Writing · SRE for the Grid · Part 04

Chaos engineering for the grid: breaking things safely on purpose.

You call it storm drills. Netflix calls it chaos engineering. Same idea. Utilities have been doing this for decades on physical infrastructure and just haven't formalized it yet.

Adam BrownAuthor
13 minReading time
Mar 25, 2026Published
Part 4 of 7SRE for the Grid

You call it storm drills. Netflix calls it chaos engineering. Both are the same idea: deliberately inject controlled failures to prove your system can handle them. Utilities have been doing this for decades on physical infrastructure. They just haven't formalized it the way tech companies have.

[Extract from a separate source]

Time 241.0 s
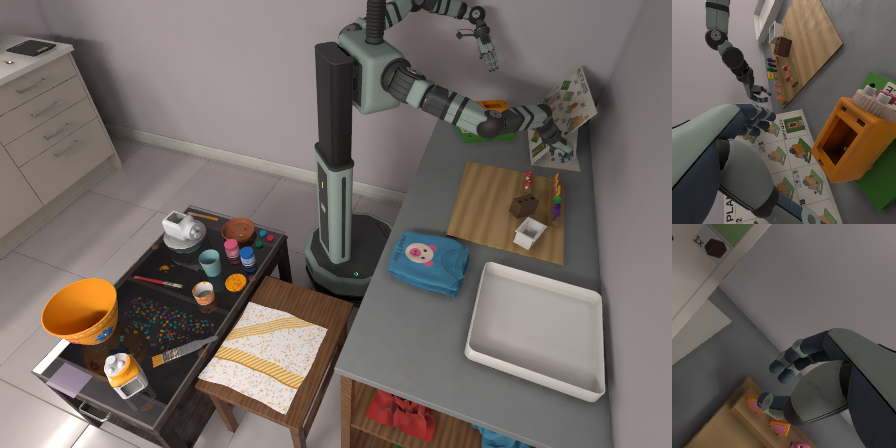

Netflix shipped Chaos Monkey in 2010 — a tool that randomly killed virtual machines in production to force teams to design for resilience. The idea was simple and counterintuitive: if you want a system that survives failure, practice failing. The chaos-engineering tools market reached about $6 billion in 2024 (SkyQuest Technology) and is projected to hit $40 billion by 2033. A Forrester Consulting study found 245% ROI on resilience investments that included chaos engineering. Organizations running formal chaos programs commonly report 40-60% reductions in mean time to repair, with some reaching 70% when combined with automated remediation.

Those numbers come from software. The principles apply directly to physical infrastructure, and utilities already do more chaos engineering than they realize.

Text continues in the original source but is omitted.